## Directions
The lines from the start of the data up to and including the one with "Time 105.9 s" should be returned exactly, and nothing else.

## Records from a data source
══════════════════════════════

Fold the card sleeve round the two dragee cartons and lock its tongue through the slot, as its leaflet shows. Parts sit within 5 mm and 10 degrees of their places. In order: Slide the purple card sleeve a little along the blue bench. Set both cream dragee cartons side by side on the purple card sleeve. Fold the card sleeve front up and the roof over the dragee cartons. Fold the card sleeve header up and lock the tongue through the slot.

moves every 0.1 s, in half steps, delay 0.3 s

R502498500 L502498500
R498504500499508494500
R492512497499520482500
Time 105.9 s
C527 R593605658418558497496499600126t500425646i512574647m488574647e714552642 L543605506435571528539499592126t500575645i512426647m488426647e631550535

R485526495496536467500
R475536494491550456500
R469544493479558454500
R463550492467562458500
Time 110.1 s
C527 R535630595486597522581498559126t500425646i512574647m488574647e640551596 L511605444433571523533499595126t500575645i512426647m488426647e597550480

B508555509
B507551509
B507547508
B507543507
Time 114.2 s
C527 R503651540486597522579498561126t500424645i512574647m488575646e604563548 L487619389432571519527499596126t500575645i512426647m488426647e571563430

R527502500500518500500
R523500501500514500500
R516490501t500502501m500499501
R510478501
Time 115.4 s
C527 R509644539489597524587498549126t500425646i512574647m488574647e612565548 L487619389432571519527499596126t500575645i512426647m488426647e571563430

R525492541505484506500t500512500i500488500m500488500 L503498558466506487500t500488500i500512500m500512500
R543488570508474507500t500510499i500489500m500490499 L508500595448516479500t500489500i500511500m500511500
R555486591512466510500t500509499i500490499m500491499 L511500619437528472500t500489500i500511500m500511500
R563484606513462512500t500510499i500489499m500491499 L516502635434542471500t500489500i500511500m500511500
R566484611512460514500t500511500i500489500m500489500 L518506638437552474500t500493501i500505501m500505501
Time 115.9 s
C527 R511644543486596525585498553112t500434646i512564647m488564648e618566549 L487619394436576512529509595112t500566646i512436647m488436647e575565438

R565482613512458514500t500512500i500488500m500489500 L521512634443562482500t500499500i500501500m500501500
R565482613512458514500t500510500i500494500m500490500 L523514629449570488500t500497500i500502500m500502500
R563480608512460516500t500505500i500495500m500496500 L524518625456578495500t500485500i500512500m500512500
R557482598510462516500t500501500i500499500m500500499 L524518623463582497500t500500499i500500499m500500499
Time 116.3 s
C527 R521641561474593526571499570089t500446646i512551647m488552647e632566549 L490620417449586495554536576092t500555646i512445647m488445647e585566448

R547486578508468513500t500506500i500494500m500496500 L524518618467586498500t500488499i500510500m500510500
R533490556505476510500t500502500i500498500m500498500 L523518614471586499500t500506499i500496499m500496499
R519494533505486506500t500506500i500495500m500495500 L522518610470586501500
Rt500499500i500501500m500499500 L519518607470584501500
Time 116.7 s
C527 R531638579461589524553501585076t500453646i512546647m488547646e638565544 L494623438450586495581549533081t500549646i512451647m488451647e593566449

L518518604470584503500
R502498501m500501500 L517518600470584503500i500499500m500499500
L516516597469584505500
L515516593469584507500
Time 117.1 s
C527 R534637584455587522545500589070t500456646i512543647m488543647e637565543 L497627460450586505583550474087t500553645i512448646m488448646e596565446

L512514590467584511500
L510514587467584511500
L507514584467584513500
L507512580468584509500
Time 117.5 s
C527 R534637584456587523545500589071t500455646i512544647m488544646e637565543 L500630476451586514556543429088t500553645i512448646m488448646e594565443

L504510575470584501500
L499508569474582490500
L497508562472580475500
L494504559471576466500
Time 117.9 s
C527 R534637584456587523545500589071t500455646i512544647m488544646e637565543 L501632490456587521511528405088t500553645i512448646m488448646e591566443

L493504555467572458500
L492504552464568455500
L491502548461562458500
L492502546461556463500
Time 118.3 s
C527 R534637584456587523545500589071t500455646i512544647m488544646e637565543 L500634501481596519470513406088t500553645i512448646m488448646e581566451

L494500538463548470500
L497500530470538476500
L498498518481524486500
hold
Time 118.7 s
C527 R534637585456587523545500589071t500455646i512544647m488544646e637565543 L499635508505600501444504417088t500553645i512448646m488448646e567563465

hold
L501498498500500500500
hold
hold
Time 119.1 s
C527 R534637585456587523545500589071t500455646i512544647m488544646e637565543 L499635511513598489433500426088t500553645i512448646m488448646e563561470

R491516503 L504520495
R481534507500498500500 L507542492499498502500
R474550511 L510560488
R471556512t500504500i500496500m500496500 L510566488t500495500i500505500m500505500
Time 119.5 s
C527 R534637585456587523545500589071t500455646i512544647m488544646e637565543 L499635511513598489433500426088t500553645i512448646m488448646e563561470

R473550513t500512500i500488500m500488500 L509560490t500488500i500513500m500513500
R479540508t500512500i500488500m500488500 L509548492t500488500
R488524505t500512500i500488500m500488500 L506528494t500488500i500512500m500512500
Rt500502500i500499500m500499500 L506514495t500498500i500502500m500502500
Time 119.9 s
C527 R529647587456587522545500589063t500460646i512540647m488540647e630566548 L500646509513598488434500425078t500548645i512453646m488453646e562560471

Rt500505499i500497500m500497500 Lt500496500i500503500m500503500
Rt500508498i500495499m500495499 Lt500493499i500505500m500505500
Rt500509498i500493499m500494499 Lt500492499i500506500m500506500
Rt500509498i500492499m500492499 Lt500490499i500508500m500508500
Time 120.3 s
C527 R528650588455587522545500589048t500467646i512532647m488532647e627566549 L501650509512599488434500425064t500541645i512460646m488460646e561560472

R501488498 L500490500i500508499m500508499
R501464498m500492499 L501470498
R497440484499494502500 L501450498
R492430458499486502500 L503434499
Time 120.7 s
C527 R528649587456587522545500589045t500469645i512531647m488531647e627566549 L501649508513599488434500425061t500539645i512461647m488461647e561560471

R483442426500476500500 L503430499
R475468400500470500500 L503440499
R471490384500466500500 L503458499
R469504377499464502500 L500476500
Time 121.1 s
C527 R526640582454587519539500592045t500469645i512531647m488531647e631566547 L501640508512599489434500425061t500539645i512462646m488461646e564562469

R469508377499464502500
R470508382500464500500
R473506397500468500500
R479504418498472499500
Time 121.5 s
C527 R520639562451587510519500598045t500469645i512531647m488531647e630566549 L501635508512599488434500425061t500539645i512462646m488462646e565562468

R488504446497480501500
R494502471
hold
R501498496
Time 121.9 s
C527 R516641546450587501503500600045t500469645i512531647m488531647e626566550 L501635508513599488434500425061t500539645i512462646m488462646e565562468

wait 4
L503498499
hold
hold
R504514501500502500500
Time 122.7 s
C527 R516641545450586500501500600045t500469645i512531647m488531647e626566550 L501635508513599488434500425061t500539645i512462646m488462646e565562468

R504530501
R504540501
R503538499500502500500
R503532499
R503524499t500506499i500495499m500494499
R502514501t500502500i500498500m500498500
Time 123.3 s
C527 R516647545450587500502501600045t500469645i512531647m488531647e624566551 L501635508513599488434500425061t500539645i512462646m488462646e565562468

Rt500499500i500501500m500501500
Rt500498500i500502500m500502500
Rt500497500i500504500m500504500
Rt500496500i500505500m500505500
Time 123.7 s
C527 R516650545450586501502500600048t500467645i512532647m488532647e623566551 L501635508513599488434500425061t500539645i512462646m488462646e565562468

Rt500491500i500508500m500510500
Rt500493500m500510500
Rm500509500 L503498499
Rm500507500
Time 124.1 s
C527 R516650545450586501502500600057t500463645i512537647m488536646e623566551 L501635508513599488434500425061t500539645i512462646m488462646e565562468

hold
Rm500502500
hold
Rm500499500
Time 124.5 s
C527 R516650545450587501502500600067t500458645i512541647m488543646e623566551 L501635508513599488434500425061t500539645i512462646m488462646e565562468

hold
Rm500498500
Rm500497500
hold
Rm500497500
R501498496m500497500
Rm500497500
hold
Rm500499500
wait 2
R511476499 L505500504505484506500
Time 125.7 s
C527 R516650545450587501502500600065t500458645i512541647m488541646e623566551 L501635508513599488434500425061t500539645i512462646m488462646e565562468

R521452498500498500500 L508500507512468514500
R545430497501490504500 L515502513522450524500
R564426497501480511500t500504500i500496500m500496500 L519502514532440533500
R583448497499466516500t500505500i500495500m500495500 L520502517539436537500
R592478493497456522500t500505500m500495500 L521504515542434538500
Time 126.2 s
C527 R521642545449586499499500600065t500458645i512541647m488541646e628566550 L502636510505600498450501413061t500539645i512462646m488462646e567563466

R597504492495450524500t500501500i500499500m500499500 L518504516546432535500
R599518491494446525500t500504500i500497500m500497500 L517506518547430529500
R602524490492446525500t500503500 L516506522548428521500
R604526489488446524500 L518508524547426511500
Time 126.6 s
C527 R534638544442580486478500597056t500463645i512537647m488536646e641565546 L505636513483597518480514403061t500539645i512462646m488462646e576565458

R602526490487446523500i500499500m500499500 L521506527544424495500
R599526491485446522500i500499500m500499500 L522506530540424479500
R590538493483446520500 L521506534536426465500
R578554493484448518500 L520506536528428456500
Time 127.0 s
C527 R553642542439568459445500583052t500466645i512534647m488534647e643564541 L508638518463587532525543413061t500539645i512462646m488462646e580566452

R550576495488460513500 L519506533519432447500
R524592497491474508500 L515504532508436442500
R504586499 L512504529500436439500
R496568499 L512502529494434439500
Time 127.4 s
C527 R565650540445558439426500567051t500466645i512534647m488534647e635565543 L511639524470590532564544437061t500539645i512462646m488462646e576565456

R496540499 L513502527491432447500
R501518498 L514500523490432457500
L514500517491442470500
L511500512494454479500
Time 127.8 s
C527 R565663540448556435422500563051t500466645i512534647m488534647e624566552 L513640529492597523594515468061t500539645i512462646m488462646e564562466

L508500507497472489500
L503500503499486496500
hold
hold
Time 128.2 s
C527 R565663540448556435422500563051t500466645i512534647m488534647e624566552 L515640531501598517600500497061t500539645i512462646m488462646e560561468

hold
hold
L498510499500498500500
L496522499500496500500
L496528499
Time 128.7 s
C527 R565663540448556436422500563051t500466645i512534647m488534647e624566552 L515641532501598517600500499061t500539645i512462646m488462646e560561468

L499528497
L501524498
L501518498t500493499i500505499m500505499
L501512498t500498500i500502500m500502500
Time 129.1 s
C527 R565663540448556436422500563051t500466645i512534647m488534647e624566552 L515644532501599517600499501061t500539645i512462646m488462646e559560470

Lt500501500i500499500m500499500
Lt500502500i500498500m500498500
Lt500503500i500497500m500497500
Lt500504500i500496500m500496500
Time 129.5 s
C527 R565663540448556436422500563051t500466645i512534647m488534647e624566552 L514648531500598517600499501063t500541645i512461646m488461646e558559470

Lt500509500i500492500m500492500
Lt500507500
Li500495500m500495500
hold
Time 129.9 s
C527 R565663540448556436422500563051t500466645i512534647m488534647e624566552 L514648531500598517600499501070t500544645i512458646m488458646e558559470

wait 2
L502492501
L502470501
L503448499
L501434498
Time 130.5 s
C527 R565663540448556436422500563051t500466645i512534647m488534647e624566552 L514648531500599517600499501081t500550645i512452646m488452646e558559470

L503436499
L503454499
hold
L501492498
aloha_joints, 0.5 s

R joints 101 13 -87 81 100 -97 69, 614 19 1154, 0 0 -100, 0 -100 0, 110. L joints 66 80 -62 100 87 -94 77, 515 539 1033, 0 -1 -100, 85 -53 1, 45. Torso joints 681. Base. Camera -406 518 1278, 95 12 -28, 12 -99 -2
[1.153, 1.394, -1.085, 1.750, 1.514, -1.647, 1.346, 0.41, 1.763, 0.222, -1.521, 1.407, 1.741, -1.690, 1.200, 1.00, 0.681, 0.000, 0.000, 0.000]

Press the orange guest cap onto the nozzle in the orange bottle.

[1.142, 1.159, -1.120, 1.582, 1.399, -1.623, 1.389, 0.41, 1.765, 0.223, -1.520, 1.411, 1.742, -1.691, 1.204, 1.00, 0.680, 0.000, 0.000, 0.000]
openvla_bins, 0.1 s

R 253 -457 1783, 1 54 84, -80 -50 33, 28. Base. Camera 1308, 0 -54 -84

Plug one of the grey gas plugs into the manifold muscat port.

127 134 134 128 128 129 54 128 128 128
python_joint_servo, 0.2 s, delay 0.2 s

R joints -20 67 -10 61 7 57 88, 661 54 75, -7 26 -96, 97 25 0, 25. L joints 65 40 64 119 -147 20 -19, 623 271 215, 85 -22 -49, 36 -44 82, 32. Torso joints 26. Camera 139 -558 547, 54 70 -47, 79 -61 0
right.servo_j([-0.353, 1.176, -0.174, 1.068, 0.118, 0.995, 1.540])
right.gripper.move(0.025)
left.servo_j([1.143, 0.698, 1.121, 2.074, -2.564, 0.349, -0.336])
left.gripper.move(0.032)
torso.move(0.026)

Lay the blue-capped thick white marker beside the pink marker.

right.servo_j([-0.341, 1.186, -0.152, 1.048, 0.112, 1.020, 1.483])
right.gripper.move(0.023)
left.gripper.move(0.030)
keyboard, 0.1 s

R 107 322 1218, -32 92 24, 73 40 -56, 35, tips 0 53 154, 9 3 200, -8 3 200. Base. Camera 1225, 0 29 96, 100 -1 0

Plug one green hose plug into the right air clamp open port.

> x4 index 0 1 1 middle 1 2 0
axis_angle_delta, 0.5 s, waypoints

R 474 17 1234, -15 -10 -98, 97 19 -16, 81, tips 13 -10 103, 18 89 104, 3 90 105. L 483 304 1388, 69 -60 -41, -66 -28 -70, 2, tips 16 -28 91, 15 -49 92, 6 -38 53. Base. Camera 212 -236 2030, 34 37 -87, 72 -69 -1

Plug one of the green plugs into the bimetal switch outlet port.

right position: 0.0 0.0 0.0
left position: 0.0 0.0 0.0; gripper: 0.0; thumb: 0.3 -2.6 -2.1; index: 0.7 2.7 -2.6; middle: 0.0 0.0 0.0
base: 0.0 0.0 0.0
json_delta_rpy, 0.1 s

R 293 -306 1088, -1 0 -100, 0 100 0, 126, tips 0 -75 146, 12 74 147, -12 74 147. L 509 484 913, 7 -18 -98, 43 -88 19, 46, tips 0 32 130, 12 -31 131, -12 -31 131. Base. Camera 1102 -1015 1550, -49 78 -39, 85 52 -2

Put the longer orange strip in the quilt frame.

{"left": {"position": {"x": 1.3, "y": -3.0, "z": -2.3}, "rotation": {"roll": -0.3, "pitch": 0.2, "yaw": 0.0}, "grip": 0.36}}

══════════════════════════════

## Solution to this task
Fold the card sleeve round the two dragee cartons and lock its tongue through the slot, as its leaflet shows. Parts sit within 5 mm and 10 degrees of their places. In order: Slide the purple card sleeve a little along the blue bench. Set both cream dragee cartons side by side on the purple card sleeve. Fold the card sleeve front up and the roof over the dragee cartons. Fold the card sleeve header up and lock the tongue through the slot.

moves every 0.1 s, in half steps, delay 0.3 s

R502498500 L502498500
R498504500499508494500
R492512497499520482500
Time 105.9 s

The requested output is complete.